We have been working to introduce an interactive display module that integrates display and 3D Perceptive LiDAR sensing to allow the user to interact with projected images and a consumer grade LiDAR module for consumer electronics (smart home and smart home security) applications. We have been unable to obtain a customer that will launch products incorporating our modules in 2020. As a result, we are currently focused on licensing these technologies to other companies that might launch products that include them in the future.

The key components and technology we offer for inclusion in an LBS module are our MEMS, ASICs, and software. Our licensees can purchase none, some, or all of the key components and license the technology we offer depending on their capability and desire to manufacture them and the terms of the licensing agreement.

Research and Development

We believe our research and development efforts have earned us a leadership position in the field of LBS technology and applications as applied to consumer electronics, automotive and other markets. Our ability to attract customers and grow revenue will depend on our ability to maintain our LBS technology leadership, to continually improve performance, reduce costs, reduce the size of component parts and scanning modules, and to increase the number of applications and products enabled by our PicoP® scanning technology.

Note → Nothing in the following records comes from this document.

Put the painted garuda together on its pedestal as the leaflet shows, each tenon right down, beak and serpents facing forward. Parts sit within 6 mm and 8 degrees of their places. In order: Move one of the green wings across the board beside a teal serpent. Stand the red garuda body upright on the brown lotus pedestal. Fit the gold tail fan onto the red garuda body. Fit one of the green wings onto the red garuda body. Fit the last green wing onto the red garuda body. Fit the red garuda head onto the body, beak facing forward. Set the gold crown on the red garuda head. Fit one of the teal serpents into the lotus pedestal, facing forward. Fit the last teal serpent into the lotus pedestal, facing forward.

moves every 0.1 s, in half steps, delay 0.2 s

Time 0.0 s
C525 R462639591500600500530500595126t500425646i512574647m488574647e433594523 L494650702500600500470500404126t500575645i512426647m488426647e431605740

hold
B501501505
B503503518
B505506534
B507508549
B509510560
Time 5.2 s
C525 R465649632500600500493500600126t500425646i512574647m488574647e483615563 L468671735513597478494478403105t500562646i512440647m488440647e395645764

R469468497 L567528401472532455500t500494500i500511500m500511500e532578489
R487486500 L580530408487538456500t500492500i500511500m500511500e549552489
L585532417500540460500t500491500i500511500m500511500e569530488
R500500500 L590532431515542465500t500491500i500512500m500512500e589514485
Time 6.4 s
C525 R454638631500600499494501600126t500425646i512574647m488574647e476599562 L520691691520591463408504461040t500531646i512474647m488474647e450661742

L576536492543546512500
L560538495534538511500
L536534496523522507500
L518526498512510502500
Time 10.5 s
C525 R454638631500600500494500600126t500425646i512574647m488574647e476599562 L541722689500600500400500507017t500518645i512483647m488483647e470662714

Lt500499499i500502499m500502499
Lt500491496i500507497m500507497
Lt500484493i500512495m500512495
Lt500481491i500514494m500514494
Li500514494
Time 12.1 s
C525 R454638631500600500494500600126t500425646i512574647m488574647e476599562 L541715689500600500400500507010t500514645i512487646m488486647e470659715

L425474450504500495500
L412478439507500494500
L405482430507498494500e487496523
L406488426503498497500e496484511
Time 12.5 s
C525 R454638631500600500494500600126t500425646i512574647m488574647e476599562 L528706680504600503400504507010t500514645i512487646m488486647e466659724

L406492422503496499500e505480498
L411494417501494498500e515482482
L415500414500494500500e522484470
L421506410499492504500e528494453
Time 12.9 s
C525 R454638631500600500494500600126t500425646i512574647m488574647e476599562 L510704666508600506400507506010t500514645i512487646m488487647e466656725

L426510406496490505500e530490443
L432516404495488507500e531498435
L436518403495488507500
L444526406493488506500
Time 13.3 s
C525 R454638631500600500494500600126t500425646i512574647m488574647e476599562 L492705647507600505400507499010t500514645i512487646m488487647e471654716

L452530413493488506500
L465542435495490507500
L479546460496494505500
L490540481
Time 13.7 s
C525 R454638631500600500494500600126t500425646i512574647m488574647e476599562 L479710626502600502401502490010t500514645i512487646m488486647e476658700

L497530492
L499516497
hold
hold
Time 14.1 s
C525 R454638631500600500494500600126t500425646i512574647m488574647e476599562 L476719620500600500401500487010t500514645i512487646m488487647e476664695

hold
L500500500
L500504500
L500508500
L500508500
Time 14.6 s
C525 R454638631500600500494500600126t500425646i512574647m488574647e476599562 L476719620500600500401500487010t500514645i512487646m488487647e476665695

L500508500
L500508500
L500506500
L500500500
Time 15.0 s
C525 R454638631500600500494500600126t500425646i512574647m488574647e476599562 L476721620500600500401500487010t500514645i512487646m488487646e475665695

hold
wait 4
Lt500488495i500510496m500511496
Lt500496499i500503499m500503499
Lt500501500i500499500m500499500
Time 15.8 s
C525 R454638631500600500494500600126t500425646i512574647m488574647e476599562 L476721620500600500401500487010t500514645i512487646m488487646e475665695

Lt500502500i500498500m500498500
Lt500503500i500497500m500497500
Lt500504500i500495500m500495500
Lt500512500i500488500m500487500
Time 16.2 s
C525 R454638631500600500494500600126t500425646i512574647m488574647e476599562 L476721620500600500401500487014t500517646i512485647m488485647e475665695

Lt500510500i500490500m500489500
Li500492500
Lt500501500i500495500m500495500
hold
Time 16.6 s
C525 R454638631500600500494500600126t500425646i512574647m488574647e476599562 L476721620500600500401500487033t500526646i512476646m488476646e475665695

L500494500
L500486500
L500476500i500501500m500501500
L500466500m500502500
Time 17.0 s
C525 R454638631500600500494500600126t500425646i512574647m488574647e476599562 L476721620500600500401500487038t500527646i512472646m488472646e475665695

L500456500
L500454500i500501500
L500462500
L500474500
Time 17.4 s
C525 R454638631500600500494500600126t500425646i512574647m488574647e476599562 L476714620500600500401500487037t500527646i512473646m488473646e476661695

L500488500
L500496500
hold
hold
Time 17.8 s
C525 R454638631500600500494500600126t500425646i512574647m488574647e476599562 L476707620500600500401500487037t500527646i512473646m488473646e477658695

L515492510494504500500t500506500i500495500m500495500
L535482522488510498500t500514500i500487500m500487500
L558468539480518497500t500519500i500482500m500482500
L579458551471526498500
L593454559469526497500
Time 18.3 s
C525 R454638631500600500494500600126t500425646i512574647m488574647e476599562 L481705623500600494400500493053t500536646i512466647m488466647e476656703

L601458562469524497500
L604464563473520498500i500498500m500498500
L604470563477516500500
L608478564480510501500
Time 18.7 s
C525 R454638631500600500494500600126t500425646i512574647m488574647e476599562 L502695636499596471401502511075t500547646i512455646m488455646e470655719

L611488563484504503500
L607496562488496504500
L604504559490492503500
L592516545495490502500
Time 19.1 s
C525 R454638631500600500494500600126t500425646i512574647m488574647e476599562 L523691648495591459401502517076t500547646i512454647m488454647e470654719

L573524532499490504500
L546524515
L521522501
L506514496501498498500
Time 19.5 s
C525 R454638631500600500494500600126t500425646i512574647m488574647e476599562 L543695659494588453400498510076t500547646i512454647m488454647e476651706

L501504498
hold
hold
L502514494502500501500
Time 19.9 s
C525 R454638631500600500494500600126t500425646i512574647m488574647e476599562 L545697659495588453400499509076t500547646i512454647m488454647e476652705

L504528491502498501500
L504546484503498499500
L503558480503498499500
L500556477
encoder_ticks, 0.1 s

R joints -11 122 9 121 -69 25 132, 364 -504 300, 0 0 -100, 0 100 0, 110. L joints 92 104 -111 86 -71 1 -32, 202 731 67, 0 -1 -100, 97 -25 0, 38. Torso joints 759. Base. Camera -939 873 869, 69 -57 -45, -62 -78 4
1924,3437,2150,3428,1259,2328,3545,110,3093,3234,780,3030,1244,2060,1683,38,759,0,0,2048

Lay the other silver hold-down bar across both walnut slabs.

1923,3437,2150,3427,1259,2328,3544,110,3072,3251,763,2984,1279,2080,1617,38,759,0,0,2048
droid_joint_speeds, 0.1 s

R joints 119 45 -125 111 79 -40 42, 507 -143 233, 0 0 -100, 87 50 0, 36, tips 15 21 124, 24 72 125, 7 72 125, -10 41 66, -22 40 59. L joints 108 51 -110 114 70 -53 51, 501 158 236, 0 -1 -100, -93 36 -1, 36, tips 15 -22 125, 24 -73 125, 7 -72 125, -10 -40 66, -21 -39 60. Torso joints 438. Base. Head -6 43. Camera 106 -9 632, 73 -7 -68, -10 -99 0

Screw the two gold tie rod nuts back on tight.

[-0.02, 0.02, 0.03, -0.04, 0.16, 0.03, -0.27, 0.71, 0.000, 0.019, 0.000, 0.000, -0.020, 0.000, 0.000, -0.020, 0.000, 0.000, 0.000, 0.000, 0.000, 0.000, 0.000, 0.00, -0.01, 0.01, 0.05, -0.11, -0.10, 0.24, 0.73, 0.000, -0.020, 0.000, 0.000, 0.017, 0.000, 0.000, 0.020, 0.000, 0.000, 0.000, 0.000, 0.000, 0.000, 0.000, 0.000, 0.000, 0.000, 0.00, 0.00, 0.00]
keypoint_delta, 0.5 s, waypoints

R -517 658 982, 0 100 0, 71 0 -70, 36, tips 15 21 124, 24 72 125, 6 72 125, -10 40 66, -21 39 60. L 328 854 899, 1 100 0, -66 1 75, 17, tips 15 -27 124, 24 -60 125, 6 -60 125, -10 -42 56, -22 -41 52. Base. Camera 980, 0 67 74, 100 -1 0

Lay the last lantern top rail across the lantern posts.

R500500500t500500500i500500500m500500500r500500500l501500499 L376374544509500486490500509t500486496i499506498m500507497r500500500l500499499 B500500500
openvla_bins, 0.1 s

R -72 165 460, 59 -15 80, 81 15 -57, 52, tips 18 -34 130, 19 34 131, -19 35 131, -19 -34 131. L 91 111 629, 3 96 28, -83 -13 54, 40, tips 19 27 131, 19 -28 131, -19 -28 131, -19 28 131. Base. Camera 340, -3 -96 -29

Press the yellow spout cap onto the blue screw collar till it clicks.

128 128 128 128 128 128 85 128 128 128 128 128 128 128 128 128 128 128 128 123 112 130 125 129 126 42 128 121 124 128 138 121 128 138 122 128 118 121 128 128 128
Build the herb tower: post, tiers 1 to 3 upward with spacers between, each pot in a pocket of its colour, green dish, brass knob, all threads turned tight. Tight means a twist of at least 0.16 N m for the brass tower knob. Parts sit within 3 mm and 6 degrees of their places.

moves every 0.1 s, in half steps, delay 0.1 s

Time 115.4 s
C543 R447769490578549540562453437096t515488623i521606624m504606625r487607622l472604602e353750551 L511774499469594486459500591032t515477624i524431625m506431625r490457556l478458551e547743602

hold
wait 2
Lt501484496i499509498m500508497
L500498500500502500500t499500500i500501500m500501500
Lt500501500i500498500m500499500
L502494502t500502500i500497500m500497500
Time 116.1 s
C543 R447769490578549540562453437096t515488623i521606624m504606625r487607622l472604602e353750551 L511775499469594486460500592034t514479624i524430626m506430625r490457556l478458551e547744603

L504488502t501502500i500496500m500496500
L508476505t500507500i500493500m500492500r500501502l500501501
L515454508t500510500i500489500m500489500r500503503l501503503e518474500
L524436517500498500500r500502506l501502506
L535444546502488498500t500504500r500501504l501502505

Our research and development team is located in Redmond, Washington and as of December 31, 2019, was comprised of 60 engineering and technical staff in optics, software engineering, electrical engineering, product engineering, and MEMS design. In February 2020, we reduced headcount by approximately 60% following an OEM's decision not to incorporate our technology into its products. As of March 6, 2020, our research and development team was comprised of 21 engineering and technical staff in optics, software engineering, electrical engineering, product engineering, and MEMS design.

Sales and Marketing

Our sales and marketing approach is account based, business-to-business targeting of OEMs and ODMs. Our business development efforts are headed by executive management and are supported by engineers that assist customers during the design cycles of products. The engineers are located in Redmond, Washington. We engage potential customers directly, participate in trade shows, and maintain a website.

Manufacturing

Our products include scanning modules as well as components that are integral to a scanning module. Our scanning module products are manufactured by a contract manufacturer based on our proprietary design and incorporate our PicoP® scanning technology and include MEMS and ASICs that are produced to order by semiconductor foundries.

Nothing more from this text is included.